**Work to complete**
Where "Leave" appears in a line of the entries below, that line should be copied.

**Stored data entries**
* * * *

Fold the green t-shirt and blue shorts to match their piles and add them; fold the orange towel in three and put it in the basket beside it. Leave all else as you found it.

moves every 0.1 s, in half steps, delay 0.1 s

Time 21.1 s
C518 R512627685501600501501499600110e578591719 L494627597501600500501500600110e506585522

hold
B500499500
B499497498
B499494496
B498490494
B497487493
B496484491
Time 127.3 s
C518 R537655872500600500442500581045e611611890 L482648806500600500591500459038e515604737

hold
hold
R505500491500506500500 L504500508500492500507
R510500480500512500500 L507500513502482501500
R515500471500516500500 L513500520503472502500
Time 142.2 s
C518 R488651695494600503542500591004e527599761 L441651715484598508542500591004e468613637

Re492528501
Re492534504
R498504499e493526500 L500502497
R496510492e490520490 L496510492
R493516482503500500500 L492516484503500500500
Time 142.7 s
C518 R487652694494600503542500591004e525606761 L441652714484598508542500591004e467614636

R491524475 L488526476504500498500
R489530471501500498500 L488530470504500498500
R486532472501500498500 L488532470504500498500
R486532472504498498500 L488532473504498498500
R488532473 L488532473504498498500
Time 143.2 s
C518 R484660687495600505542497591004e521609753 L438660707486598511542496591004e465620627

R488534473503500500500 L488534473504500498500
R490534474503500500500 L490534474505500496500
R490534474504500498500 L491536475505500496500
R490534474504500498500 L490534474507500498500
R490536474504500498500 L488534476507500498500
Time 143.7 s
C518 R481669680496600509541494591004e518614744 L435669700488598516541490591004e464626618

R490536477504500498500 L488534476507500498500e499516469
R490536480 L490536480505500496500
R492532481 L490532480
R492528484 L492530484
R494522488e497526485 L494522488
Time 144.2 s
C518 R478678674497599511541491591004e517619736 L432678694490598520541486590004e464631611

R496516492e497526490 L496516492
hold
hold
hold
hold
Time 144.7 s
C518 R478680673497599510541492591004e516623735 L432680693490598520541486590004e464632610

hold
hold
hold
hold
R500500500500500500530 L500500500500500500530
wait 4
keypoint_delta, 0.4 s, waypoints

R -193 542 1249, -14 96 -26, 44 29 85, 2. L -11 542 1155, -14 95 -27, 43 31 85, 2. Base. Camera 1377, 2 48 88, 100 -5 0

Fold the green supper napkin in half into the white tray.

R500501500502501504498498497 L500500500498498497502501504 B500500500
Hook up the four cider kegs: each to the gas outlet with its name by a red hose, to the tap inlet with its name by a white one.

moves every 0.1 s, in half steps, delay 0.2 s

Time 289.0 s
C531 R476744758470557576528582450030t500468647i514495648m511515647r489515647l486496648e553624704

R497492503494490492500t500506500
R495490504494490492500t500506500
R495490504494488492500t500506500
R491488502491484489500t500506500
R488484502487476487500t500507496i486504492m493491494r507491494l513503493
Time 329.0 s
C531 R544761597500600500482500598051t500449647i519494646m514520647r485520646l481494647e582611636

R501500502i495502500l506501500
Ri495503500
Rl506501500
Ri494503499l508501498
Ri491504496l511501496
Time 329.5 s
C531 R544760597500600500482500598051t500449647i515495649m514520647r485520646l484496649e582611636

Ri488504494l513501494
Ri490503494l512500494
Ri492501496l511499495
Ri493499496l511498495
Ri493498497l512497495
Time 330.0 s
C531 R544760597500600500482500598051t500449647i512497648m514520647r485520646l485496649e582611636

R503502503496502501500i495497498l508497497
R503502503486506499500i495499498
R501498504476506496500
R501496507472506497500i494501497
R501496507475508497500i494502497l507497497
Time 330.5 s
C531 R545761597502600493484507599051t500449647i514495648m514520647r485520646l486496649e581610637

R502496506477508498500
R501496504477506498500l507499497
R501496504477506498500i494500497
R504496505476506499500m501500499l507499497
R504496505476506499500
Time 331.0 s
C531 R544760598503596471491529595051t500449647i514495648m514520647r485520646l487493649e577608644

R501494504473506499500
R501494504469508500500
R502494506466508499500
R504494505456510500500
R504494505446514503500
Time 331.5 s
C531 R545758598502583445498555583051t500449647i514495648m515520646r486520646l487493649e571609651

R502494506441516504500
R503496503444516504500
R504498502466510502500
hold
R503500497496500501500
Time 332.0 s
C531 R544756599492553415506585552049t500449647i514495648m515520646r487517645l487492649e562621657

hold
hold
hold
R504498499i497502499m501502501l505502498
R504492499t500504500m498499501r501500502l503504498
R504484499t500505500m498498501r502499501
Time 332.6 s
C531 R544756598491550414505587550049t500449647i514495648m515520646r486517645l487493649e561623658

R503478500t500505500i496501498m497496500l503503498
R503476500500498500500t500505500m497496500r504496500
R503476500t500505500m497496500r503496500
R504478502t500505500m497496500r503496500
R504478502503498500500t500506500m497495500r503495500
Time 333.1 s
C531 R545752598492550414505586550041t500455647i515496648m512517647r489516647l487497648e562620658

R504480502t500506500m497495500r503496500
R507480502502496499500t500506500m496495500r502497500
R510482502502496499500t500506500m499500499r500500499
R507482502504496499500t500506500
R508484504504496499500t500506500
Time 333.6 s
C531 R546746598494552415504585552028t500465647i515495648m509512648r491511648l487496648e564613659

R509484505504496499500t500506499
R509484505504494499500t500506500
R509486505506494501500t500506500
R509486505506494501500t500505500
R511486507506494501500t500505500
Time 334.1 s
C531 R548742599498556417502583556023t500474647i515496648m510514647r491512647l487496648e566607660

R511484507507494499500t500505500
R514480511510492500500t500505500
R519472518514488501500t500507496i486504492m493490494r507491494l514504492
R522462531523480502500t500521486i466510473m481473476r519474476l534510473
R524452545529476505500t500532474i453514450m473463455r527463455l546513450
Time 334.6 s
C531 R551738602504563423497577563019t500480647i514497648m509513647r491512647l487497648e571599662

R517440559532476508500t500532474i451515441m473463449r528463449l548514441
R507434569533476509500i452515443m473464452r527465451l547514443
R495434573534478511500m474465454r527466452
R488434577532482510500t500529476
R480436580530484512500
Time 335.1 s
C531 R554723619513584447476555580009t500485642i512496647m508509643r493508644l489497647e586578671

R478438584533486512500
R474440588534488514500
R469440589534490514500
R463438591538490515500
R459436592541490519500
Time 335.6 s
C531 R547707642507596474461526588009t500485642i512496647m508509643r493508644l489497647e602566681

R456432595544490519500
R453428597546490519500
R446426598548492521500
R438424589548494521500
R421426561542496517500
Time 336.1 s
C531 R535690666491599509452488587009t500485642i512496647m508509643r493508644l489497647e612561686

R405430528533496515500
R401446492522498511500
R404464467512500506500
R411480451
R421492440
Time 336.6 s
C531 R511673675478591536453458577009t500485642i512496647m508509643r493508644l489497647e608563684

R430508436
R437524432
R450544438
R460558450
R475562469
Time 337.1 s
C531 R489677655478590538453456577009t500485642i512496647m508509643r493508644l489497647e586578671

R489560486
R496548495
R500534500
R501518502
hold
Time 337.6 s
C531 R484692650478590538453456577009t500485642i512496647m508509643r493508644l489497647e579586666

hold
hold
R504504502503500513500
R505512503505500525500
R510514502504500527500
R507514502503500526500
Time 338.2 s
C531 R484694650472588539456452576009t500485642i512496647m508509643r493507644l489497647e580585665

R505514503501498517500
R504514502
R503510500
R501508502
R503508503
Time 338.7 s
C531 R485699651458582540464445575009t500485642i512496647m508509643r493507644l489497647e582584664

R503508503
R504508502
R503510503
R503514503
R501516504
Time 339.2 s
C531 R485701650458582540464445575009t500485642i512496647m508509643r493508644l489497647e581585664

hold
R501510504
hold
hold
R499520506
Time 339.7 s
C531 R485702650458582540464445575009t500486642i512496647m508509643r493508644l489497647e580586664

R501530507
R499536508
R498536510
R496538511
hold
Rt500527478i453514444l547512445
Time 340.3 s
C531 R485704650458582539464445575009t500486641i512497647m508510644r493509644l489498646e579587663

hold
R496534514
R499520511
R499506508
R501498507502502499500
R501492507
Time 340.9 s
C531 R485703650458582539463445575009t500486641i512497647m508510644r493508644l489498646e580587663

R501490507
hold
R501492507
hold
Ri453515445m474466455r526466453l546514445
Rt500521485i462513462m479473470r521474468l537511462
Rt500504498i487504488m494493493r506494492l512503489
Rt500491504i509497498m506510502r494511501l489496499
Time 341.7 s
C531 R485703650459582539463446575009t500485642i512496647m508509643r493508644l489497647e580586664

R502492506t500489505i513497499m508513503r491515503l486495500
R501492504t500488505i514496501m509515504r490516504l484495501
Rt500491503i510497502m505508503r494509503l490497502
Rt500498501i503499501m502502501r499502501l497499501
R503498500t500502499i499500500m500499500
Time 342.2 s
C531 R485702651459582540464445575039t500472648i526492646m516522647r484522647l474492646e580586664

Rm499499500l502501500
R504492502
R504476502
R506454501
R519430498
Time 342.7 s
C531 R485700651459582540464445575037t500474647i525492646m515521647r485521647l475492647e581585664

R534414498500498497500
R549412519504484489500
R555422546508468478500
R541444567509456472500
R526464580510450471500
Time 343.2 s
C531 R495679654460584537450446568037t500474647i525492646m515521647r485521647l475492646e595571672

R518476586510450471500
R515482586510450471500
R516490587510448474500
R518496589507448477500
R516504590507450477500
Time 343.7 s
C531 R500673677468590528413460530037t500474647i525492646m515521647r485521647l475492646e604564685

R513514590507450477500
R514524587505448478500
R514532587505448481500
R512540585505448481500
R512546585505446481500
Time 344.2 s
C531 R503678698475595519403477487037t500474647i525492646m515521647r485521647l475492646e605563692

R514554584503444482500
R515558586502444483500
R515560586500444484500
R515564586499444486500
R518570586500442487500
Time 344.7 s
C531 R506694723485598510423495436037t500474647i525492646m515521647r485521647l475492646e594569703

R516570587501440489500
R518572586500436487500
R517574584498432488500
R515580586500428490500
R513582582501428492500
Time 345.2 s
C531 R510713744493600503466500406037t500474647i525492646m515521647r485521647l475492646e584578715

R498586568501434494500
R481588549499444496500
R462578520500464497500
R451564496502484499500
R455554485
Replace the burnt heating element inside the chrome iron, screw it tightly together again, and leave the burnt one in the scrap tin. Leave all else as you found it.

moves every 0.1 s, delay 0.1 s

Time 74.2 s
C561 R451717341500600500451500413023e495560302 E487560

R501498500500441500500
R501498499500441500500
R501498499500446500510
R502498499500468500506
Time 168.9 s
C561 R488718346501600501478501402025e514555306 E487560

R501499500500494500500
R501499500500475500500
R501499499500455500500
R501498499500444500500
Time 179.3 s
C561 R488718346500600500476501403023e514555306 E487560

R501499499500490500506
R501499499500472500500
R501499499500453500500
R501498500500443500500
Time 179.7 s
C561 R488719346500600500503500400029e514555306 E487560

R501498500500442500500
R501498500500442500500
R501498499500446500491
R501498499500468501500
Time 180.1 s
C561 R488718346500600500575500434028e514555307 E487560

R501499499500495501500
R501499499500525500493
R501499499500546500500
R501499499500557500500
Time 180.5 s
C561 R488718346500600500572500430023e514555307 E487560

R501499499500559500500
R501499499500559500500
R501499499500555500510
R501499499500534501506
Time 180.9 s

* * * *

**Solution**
Fold the green t-shirt and blue shorts to match their piles and add them; fold the orange towel in three and put it in the basket beside it. Leave all else as you found it.
Replace the burnt heating element inside the chrome iron, screw it tightly together again, and leave the burnt one in the scrap tin. Leave all else as you found it.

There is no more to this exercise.